When you’re done with everything, you drive.   Driving is necessary; you need to be able to measure time and space to feel that you are actually going somewhere.   Straight lines are necessary, too—to be going away from something toward something else.   As you drive, space opens up before you beyond the straight line.   You are uncontained; you wonder if, when you stop each day and get out of the car, you might begin to expand until you fill the space all the way up to the sky.

But when you get out'”at the gas station, at the minimart, at the motel with the neon pulsing vacancy vacancy vacancy sign—people look at you.   In a diner someplace unknown where you stop to eat for lunch (green formica counter, red leatherette booth seats, garage sale pictures of cows and pigs), everyone turns and stares.   They keep staring, too long.   You try not to meet their lingering, unblinking eyes, eyes that seem connected to a single entity—as if not just the people but the walls, counters, chairs and booths, the whole room has turned to look.   Seconds go by, counted by the taps of your shoes on the linoleum floor, as their eyes remain on you.   You coil into a corner booth, unfolding the laminated menu fortress-like around you, and feel the room slowly turn away.   It stops being an evil red-and-green pulsating force aligned against you and becomes once again a roadside pitstop with cows on the wall and a soggy apple pie on the counter.  But it’s too late; everything has collapsed back into a single point inside you.   At first you think it’s just the earrings and dye-job and all that, but you know that’s not quite it.   It’s that they’ve never seen anyone like you before.   But then neither have you.   You want to ask them what they see.
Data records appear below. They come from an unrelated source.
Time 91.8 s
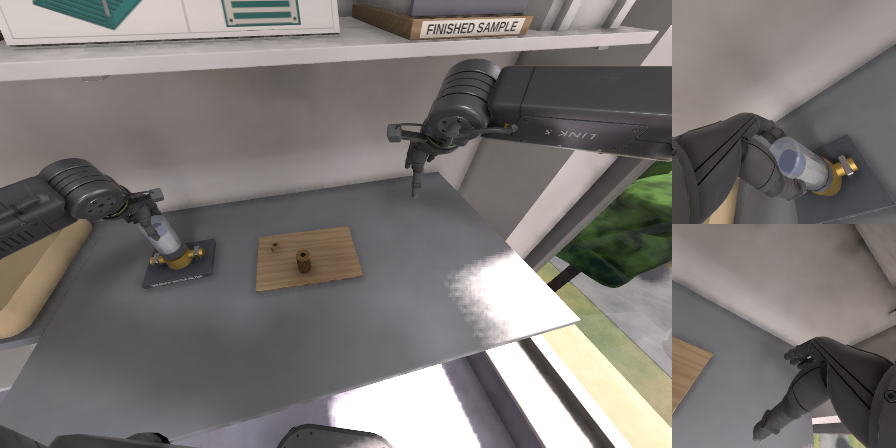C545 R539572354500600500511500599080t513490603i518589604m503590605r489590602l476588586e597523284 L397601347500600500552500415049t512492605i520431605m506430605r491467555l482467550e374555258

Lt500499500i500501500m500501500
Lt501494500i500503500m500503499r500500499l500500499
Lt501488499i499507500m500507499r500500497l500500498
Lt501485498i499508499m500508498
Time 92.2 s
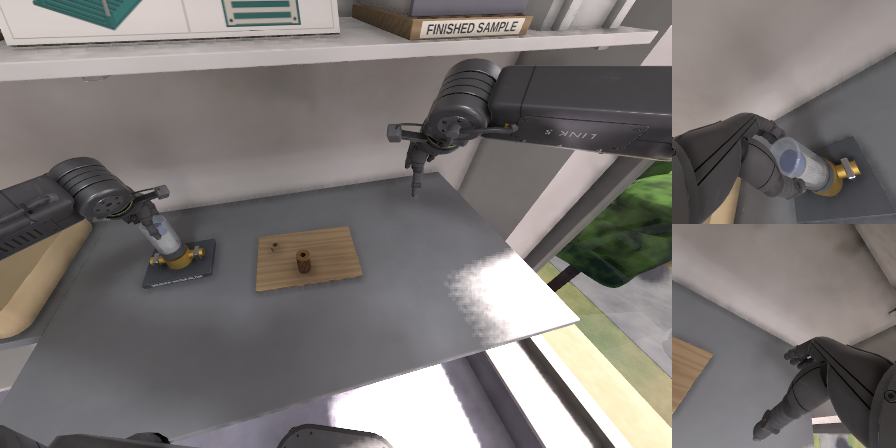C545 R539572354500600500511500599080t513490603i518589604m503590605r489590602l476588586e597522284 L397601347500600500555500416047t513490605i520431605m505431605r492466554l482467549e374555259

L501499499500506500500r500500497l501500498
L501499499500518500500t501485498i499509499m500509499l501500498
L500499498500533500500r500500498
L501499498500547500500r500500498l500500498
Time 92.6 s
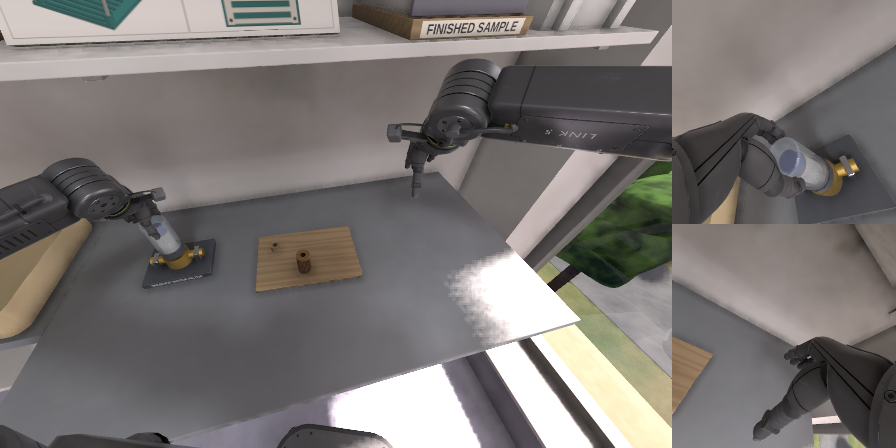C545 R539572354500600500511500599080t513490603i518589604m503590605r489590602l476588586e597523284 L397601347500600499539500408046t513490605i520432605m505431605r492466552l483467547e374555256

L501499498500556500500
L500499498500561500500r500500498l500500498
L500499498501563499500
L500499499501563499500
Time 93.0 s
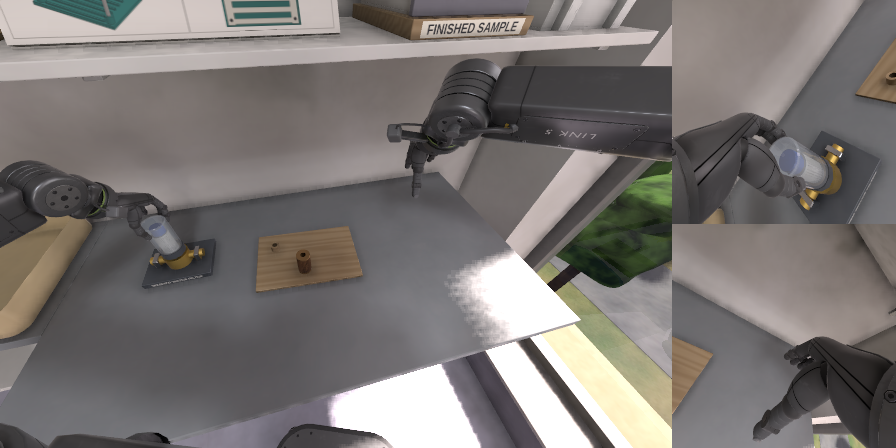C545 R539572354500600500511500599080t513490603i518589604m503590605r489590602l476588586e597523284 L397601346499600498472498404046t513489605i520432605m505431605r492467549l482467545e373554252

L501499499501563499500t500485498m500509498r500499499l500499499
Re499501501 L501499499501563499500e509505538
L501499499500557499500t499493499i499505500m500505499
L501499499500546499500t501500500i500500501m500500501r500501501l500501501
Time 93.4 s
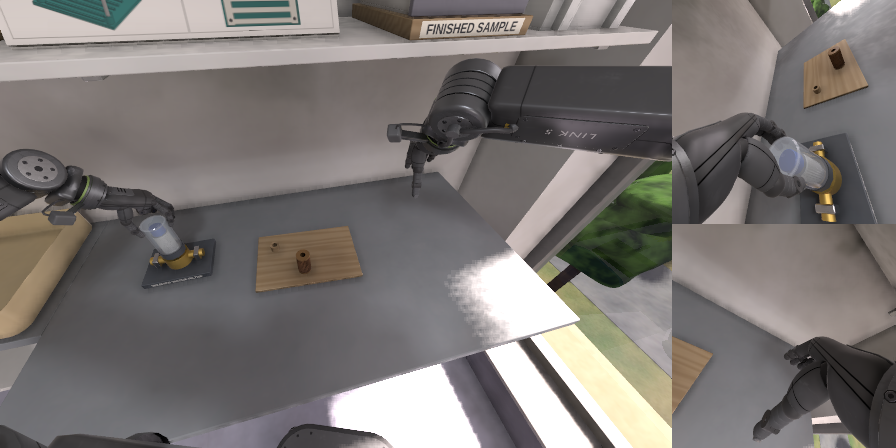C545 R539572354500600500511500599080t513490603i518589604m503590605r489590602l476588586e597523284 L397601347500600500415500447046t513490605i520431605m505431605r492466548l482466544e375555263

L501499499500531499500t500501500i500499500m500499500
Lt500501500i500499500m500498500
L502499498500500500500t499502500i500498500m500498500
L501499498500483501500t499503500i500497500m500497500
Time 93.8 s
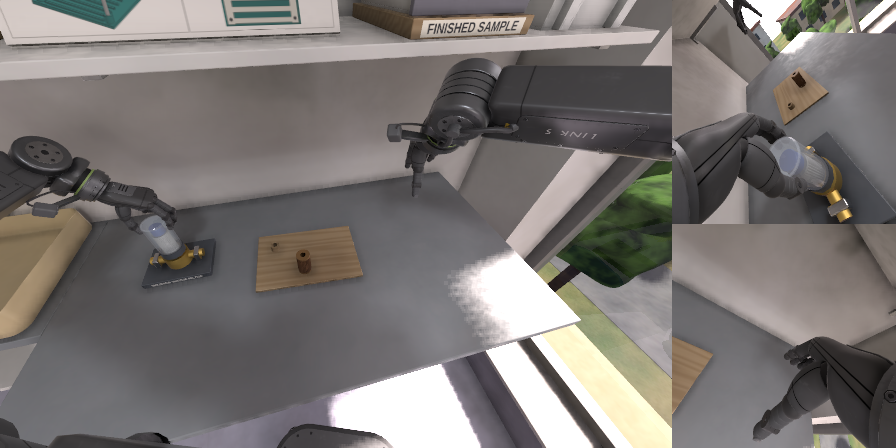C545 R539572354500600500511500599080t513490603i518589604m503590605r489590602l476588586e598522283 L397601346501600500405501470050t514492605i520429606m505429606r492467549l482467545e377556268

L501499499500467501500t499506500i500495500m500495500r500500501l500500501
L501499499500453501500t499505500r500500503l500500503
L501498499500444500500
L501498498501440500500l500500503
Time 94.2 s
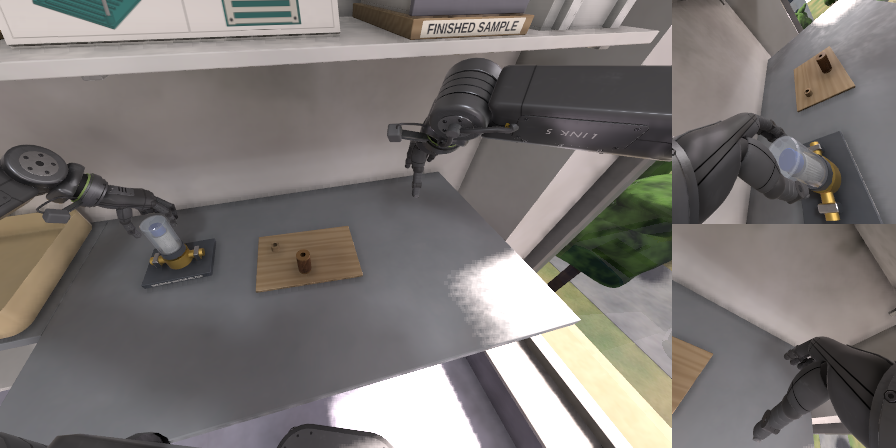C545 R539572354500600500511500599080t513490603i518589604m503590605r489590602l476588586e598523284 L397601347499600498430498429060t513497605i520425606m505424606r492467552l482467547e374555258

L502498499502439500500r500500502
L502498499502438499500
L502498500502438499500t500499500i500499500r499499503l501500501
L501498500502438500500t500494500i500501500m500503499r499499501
Recognition is a tiny explosion in the brain.   When you look at yourself, finally, after all the changes, there’s no explosion; you aren’t shocked at how you look so not you.   You simply don’t acknowledge that what you see is you.

* * * * *

The last step is different from everything else you’ve done, and you know you’re way too chicken to go through with it at the moment, but you keep thinking about it as you drive.   You’ve only heard how to do this part.  You’re supposed to go down to the Hall of Records and make up some false pretense to find the name of some girl who was born around the same year as you and was given a social security number but died very, very young.   That becomes your new name and social security number, you see, your newly minted identity.   This is serious going under, probably a major felony and a lot more drastic than putting seven holes in your head, since even those will close up if you let them.   The illegality of it isn’t the only thing that scares you, though.   You keep thinking that you might be waiting tables somewhere one day and this woman you’re serving keeps staring at your nametag with an odd look on her face until you realize she’s the dead baby’s mother.   You wonder what would happen, if she’d be violently angry at you for desecrating her dead daughter’s name, or if she’d completely flip out and think you really were her daughter, alive all these years and living incognito.   Mary-Lou, honey, is that really you?   My baby’s all grown up now. It’s crazy, especially the name Mary-Lou, but you keep thinking about it until you can actually see this woman running up to you, arms wide to take you back in, and for one confusing moment you forget who you’re supposed to be and panic, thinking there’s some other life you should have been living all this time, but you weren’t living it at all.